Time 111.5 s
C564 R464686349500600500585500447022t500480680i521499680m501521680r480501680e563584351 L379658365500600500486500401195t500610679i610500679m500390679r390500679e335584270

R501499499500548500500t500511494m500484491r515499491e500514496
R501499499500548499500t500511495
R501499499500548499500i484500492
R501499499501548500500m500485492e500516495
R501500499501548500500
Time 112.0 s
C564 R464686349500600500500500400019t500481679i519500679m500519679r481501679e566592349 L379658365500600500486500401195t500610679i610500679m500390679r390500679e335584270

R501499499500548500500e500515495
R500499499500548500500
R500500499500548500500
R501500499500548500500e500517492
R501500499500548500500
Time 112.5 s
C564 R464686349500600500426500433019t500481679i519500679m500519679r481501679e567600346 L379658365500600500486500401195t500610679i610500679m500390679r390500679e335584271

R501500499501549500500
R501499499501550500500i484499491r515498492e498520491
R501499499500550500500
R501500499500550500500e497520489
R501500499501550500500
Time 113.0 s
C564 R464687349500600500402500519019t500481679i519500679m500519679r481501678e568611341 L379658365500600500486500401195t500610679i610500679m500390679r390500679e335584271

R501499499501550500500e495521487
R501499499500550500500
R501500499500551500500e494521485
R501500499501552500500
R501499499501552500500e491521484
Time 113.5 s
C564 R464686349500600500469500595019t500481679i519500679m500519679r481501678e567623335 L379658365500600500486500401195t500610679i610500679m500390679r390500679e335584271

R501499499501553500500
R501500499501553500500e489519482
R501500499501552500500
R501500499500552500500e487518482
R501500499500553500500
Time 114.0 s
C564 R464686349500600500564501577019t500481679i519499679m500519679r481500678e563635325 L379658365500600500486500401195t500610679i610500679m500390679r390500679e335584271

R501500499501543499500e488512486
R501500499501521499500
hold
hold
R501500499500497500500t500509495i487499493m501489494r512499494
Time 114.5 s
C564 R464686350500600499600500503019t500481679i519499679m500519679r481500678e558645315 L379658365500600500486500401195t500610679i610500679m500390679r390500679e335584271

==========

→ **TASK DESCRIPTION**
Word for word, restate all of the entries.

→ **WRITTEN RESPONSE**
Time 111.5 s
C564 R464686349500600500585500447022t500480680i521499680m501521680r480501680e563584351 L379658365500600500486500401195t500610679i610500679m500390679r390500679e335584270

R501499499500548500500t500511494m500484491r515499491e500514496
R501499499500548499500t500511495
R501499499500548499500i484500492
R501499499501548500500m500485492e500516495
R501500499501548500500
Time 112.0 s
C564 R464686349500600500500500400019t500481679i519500679m500519679r481501679e566592349 L379658365500600500486500401195t500610679i610500679m500390679r390500679e335584270

R501499499500548500500e500515495
R500499499500548500500
R500500499500548500500
R501500499500548500500e500517492
R501500499500548500500
Time 112.5 s
C564 R464686349500600500426500433019t500481679i519500679m500519679r481501679e567600346 L379658365500600500486500401195t500610679i610500679m500390679r390500679e335584271

R501500499501549500500
R501499499501550500500i484499491r515498492e498520491
R501499499500550500500
R501500499500550500500e497520489
R501500499501550500500
Time 113.0 s
C564 R464687349500600500402500519019t500481679i519500679m500519679r481501678e568611341 L379658365500600500486500401195t500610679i610500679m500390679r390500679e335584271

R501499499501550500500e495521487
R501499499500550500500
R501500499500551500500e494521485
R501500499501552500500
R501499499501552500500e491521484
Time 113.5 s
C564 R464686349500600500469500595019t500481679i519500679m500519679r481501678e567623335 L379658365500600500486500401195t500610679i610500679m500390679r390500679e335584271

R501499499501553500500
R501500499501553500500e489519482
R501500499501552500500
R501500499500552500500e487518482
R501500499500553500500
Time 114.0 s
C564 R464686349500600500564501577019t500481679i519499679m500519679r481500678e563635325 L379658365500600500486500401195t500610679i610500679m500390679r390500679e335584271

R501500499501543499500e488512486
R501500499501521499500
hold
hold
R501500499500497500500t500509495i487499493m501489494r512499494
Time 114.5 s
C564 R464686350500600499600500503019t500481679i519499679m500519679r481500678e558645315 L379658365500600500486500401195t500610679i610500679m500390679r390500679e335584271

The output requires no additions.